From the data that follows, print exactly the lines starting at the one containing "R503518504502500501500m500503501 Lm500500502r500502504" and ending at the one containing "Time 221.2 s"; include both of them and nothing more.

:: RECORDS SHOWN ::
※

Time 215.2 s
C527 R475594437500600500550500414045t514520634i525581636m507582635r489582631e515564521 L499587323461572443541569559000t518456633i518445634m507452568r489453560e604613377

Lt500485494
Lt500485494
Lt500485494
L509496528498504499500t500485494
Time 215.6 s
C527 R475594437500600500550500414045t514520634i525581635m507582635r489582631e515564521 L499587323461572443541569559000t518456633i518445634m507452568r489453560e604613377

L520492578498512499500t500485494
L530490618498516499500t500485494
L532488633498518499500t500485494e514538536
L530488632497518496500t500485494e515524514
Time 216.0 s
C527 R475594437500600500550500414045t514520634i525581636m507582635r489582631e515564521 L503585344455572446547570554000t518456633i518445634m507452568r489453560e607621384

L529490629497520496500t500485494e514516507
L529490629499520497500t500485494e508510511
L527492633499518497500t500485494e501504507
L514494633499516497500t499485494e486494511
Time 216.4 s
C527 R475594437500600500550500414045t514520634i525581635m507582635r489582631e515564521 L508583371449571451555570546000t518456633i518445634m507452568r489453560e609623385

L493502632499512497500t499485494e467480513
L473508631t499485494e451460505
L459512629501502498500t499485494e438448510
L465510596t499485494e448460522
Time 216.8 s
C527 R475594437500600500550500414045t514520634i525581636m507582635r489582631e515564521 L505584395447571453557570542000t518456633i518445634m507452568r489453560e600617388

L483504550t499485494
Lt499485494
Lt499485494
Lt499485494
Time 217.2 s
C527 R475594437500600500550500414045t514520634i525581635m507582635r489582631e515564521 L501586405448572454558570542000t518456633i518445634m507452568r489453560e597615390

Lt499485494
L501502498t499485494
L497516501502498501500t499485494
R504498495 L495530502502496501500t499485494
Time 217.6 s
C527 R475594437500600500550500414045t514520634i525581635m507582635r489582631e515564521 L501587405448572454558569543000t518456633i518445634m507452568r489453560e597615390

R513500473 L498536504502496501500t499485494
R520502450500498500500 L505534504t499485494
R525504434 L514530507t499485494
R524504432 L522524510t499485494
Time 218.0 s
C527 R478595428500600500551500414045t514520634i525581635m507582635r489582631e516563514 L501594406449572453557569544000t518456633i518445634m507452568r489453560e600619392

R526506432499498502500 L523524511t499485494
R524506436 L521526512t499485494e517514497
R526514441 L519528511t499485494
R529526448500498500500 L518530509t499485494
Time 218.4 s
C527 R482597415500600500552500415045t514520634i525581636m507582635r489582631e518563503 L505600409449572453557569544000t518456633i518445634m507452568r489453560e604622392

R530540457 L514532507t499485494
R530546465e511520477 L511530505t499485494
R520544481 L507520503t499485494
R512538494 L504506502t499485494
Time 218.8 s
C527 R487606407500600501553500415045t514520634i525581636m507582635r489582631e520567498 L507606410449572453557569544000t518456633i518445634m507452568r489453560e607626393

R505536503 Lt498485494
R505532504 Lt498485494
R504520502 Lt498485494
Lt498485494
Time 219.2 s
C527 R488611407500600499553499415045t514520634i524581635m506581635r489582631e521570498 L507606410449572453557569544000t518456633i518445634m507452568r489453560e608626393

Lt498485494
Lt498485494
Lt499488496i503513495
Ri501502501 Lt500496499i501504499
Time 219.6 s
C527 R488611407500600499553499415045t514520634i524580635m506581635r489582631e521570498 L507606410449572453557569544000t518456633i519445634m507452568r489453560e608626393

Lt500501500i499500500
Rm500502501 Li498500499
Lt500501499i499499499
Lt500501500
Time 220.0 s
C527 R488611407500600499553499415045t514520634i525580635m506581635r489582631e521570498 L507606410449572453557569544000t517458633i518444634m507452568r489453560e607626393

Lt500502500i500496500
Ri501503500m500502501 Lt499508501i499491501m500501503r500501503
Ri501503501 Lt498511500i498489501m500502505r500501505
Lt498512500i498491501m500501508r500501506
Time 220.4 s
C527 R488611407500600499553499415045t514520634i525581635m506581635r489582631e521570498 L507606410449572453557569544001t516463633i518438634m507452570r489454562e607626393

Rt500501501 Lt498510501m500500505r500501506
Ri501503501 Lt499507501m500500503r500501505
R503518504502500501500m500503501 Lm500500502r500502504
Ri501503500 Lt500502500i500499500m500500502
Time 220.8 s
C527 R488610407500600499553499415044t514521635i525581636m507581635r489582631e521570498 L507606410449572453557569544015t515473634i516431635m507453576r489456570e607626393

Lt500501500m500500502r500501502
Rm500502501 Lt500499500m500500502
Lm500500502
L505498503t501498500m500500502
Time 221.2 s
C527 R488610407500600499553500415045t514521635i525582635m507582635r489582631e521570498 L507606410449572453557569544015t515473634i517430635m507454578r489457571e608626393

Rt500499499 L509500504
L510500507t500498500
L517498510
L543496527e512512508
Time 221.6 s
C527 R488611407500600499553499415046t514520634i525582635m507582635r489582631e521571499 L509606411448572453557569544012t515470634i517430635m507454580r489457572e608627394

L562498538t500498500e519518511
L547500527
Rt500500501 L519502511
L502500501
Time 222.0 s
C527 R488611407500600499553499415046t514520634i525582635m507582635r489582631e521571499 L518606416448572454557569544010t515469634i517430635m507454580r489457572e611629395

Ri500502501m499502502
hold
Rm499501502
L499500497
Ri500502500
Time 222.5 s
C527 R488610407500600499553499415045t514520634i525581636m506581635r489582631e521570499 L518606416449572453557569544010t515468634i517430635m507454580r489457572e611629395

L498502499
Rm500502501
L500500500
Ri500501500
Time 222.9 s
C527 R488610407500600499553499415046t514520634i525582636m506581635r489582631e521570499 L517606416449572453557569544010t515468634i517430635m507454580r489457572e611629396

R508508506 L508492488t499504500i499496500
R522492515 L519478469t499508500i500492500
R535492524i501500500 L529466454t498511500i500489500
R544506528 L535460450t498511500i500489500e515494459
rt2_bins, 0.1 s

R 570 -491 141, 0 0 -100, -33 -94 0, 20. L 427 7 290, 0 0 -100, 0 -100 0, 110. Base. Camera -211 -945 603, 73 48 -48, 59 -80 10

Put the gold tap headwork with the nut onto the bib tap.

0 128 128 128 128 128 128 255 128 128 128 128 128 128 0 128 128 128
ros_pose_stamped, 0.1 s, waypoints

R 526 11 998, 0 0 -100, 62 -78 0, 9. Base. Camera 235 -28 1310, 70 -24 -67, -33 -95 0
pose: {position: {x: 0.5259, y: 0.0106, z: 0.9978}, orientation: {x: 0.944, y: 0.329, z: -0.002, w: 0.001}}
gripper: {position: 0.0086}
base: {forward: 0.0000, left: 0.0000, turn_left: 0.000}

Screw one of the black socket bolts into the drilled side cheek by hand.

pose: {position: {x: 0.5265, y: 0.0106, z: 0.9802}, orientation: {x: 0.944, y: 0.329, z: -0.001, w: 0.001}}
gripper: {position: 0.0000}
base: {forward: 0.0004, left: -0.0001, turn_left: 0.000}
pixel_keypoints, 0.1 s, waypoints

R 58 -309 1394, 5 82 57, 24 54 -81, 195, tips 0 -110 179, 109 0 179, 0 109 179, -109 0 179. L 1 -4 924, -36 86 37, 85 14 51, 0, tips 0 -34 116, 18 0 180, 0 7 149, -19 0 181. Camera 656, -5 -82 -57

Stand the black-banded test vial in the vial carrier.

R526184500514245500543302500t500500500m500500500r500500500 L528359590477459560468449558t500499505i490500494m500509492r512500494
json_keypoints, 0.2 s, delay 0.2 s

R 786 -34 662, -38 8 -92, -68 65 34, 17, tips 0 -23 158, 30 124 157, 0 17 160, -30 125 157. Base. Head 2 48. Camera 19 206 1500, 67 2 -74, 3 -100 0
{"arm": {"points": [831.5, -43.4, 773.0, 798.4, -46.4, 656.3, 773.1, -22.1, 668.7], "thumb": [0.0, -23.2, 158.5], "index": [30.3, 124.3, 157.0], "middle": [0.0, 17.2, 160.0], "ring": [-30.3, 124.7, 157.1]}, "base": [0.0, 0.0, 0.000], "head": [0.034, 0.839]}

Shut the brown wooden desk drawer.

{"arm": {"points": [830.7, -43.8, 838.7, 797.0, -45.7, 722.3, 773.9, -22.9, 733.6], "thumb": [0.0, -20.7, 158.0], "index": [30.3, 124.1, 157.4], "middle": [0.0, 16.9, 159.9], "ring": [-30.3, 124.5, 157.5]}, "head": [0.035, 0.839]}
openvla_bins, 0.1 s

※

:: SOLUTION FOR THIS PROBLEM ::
R503518504502500501500m500503501 Lm500500502r500502504
Ri501503500 Lt500502500i500499500m500500502
Time 220.8 s
C527 R488610407500600499553499415044t514521635i525581636m507581635r489582631e521570498 L507606410449572453557569544015t515473634i516431635m507453576r489456570e607626393

Lt500501500m500500502r500501502
Rm500502501 Lt500499500m500500502
Lm500500502
L505498503t501498500m500500502
Time 221.2 s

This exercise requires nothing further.